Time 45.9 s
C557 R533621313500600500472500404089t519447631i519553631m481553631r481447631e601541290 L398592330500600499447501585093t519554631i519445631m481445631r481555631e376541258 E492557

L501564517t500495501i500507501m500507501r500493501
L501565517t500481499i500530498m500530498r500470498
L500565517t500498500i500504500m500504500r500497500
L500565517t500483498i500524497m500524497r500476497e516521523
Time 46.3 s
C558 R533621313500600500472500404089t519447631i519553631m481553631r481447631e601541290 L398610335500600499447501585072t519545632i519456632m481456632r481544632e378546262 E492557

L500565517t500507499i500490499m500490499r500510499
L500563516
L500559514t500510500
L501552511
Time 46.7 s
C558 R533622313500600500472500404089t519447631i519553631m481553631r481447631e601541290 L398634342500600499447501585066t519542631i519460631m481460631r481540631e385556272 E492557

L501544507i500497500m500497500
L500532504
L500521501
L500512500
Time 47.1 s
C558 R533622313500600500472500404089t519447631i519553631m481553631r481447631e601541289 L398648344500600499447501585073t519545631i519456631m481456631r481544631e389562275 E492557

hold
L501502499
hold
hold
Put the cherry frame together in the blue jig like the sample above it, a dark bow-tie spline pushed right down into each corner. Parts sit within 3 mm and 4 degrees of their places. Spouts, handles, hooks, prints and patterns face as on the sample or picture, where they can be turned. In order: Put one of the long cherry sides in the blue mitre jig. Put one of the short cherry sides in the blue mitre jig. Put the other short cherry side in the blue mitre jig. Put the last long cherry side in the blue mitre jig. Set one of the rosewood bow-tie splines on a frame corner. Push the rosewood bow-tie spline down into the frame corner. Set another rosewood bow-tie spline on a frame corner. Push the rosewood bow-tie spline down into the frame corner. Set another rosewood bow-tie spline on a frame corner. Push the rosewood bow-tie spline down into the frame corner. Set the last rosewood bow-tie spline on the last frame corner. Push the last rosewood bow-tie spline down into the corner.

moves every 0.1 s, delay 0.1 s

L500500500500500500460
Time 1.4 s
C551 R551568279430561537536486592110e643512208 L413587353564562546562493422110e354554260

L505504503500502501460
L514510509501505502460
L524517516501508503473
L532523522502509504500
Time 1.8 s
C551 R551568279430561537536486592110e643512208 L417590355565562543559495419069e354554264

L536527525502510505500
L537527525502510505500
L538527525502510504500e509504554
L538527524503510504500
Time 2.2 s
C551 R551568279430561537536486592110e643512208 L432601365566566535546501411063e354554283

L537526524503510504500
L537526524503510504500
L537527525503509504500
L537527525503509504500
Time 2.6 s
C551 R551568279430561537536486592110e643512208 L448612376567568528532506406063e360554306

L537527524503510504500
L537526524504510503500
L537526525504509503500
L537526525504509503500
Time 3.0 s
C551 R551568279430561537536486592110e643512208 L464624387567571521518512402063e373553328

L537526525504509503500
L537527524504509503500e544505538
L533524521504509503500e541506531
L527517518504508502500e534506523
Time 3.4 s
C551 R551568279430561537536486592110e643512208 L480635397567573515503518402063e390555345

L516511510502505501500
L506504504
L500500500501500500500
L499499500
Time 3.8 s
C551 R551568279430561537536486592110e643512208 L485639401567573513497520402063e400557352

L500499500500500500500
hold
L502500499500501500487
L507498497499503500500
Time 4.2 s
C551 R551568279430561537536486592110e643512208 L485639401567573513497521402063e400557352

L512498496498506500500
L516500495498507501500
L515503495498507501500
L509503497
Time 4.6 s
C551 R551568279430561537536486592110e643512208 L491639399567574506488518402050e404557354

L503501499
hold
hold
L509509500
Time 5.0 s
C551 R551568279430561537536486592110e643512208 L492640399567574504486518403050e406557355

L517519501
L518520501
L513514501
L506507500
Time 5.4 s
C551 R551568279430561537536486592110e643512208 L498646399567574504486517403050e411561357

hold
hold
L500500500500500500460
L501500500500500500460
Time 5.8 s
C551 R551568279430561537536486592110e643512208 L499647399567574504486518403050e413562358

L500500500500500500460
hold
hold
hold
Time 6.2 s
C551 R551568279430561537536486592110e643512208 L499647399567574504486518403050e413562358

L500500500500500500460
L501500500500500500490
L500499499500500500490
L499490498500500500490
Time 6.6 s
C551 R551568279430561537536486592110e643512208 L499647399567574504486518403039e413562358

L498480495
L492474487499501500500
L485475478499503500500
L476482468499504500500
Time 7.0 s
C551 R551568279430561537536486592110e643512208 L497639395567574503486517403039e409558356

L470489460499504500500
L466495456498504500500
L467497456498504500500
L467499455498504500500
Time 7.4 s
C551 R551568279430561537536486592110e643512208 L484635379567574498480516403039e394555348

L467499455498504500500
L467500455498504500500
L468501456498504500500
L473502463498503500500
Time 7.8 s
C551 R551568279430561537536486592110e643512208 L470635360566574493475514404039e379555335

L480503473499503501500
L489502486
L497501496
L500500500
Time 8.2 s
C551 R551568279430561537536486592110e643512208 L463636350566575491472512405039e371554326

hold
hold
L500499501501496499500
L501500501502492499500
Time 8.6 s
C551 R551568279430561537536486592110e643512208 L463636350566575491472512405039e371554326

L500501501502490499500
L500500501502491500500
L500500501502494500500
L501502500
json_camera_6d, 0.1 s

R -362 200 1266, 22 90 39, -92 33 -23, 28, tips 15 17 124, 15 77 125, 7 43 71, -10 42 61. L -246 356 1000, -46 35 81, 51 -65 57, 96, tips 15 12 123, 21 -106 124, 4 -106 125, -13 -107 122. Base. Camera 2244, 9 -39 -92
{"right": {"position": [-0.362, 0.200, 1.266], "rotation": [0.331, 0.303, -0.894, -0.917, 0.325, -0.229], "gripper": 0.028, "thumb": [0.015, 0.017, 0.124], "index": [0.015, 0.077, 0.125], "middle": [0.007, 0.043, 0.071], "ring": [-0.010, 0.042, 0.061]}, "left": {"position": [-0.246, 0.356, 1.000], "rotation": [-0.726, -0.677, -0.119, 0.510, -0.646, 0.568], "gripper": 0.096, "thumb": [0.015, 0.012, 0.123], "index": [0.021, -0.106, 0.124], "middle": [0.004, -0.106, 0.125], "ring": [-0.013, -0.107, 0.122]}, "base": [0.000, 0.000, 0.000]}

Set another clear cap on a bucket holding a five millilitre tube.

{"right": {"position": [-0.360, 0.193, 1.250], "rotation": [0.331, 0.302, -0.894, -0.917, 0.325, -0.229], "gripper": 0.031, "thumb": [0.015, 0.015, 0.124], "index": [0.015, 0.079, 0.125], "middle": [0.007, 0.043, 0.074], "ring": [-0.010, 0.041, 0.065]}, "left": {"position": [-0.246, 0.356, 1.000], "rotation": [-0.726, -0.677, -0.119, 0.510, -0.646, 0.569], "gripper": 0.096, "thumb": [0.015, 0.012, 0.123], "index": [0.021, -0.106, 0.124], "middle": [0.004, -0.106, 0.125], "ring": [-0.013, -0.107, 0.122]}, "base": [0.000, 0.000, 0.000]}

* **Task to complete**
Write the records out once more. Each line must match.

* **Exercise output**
Time 45.9 s
C557 R533621313500600500472500404089t519447631i519553631m481553631r481447631e601541290 L398592330500600499447501585093t519554631i519445631m481445631r481555631e376541258 E492557

L501564517t500495501i500507501m500507501r500493501
L501565517t500481499i500530498m500530498r500470498
L500565517t500498500i500504500m500504500r500497500
L500565517t500483498i500524497m500524497r500476497e516521523
Time 46.3 s
C558 R533621313500600500472500404089t519447631i519553631m481553631r481447631e601541290 L398610335500600499447501585072t519545632i519456632m481456632r481544632e378546262 E492557

L500565517t500507499i500490499m500490499r500510499
L500563516
L500559514t500510500
L501552511
Time 46.7 s
C558 R533622313500600500472500404089t519447631i519553631m481553631r481447631e601541290 L398634342500600499447501585066t519542631i519460631m481460631r481540631e385556272 E492557

L501544507i500497500m500497500
L500532504
L500521501
L500512500
Time 47.1 s
C558 R533622313500600500472500404089t519447631i519553631m481553631r481447631e601541289 L398648344500600499447501585073t519545631i519456631m481456631r481544631e389562275 E492557

hold
L501502499
hold
hold
Put the cherry frame together in the blue jig like the sample above it, a dark bow-tie spline pushed right down into each corner. Parts sit within 3 mm and 4 degrees of their places. Spouts, handles, hooks, prints and patterns face as on the sample or picture, where they can be turned. In order: Put one of the long cherry sides in the blue mitre jig. Put one of the short cherry sides in the blue mitre jig. Put the other short cherry side in the blue mitre jig. Put the last long cherry side in the blue mitre jig. Set one of the rosewood bow-tie splines on a frame corner. Push the rosewood bow-tie spline down into the frame corner. Set another rosewood bow-tie spline on a frame corner. Push the rosewood bow-tie spline down into the frame corner. Set another rosewood bow-tie spline on a frame corner. Push the rosewood bow-tie spline down into the frame corner. Set the last rosewood bow-tie spline on the last frame corner. Push the last rosewood bow-tie spline down into the corner.

moves every 0.1 s, delay 0.1 s

L500500500500500500460
Time 1.4 s
C551 R551568279430561537536486592110e643512208 L413587353564562546562493422110e354554260

L505504503500502501460
L514510509501505502460
L524517516501508503473
L532523522502509504500
Time 1.8 s
C551 R551568279430561537536486592110e643512208 L417590355565562543559495419069e354554264

L536527525502510505500
L537527525502510505500
L538527525502510504500e509504554
L538527524503510504500
Time 2.2 s
C551 R551568279430561537536486592110e643512208 L432601365566566535546501411063e354554283

L537526524503510504500
L537526524503510504500
L537527525503509504500
L537527525503509504500
Time 2.6 s
C551 R551568279430561537536486592110e643512208 L448612376567568528532506406063e360554306

L537527524503510504500
L537526524504510503500
L537526525504509503500
L537526525504509503500
Time 3.0 s
C551 R551568279430561537536486592110e643512208 L464624387567571521518512402063e373553328

L537526525504509503500
L537527524504509503500e544505538
L533524521504509503500e541506531
L527517518504508502500e534506523
Time 3.4 s
C551 R551568279430561537536486592110e643512208 L480635397567573515503518402063e390555345

L516511510502505501500
L506504504
L500500500501500500500
L499499500
Time 3.8 s
C551 R551568279430561537536486592110e643512208 L485639401567573513497520402063e400557352

L500499500500500500500
hold
L502500499500501500487
L507498497499503500500
Time 4.2 s
C551 R551568279430561537536486592110e643512208 L485639401567573513497521402063e400557352

L512498496498506500500
L516500495498507501500
L515503495498507501500
L509503497
Time 4.6 s
C551 R551568279430561537536486592110e643512208 L491639399567574506488518402050e404557354

L503501499
hold
hold
L509509500
Time 5.0 s
C551 R551568279430561537536486592110e643512208 L492640399567574504486518403050e406557355

L517519501
L518520501
L513514501
L506507500
Time 5.4 s
C551 R551568279430561537536486592110e643512208 L498646399567574504486517403050e411561357

hold
hold
L500500500500500500460
L501500500500500500460
Time 5.8 s
C551 R551568279430561537536486592110e643512208 L499647399567574504486518403050e413562358

L500500500500500500460
hold
hold
hold
Time 6.2 s
C551 R551568279430561537536486592110e643512208 L499647399567574504486518403050e413562358

L500500500500500500460
L501500500500500500490
L500499499500500500490
L499490498500500500490
Time 6.6 s
C551 R551568279430561537536486592110e643512208 L499647399567574504486518403039e413562358

L498480495
L492474487499501500500
L485475478499503500500
L476482468499504500500
Time 7.0 s
C551 R551568279430561537536486592110e643512208 L497639395567574503486517403039e409558356

L470489460499504500500
L466495456498504500500
L467497456498504500500
L467499455498504500500
Time 7.4 s
C551 R551568279430561537536486592110e643512208 L484635379567574498480516403039e394555348

L467499455498504500500
L467500455498504500500
L468501456498504500500
L473502463498503500500
Time 7.8 s
C551 R551568279430561537536486592110e643512208 L470635360566574493475514404039e379555335

L480503473499503501500
L489502486
L497501496
L500500500
Time 8.2 s
C551 R551568279430561537536486592110e643512208 L463636350566575491472512405039e371554326

hold
hold
L500499501501496499500
L501500501502492499500
Time 8.6 s
C551 R551568279430561537536486592110e643512208 L463636350566575491472512405039e371554326

L500501501502490499500
L500500501502491500500
L500500501502494500500
L501502500
json_camera_6d, 0.1 s

R -362 200 1266, 22 90 39, -92 33 -23, 28, tips 15 17 124, 15 77 125, 7 43 71, -10 42 61. L -246 356 1000, -46 35 81, 51 -65 57, 96, tips 15 12 123, 21 -106 124, 4 -106 125, -13 -107 122. Base. Camera 2244, 9 -39 -92
{"right": {"position": [-0.362, 0.200, 1.266], "rotation": [0.331, 0.303, -0.894, -0.917, 0.325, -0.229], "gripper": 0.028, "thumb": [0.015, 0.017, 0.124], "index": [0.015, 0.077, 0.125], "middle": [0.007, 0.043, 0.071], "ring": [-0.010, 0.042, 0.061]}, "left": {"position": [-0.246, 0.356, 1.000], "rotation": [-0.726, -0.677, -0.119, 0.510, -0.646, 0.568], "gripper": 0.096, "thumb": [0.015, 0.012, 0.123], "index": [0.021, -0.106, 0.124], "middle": [0.004, -0.106, 0.125], "ring": [-0.013, -0.107, 0.122]}, "base": [0.000, 0.000, 0.000]}

Set another clear cap on a bucket holding a five millilitre tube.

{"right": {"position": [-0.360, 0.193, 1.250], "rotation": [0.331, 0.302, -0.894, -0.917, 0.325, -0.229], "gripper": 0.031, "thumb": [0.015, 0.015, 0.124], "index": [0.015, 0.079, 0.125], "middle": [0.007, 0.043, 0.074], "ring": [-0.010, 0.041, 0.065]}, "left": {"position": [-0.246, 0.356, 1.000], "rotation": [-0.726, -0.677, -0.119, 0.510, -0.646, 0.569], "gripper": 0.096, "thumb": [0.015, 0.012, 0.123], "index": [0.021, -0.106, 0.124], "middle": [0.004, -0.106, 0.125], "ring": [-0.013, -0.107, 0.122]}, "base": [0.000, 0.000, 0.000]}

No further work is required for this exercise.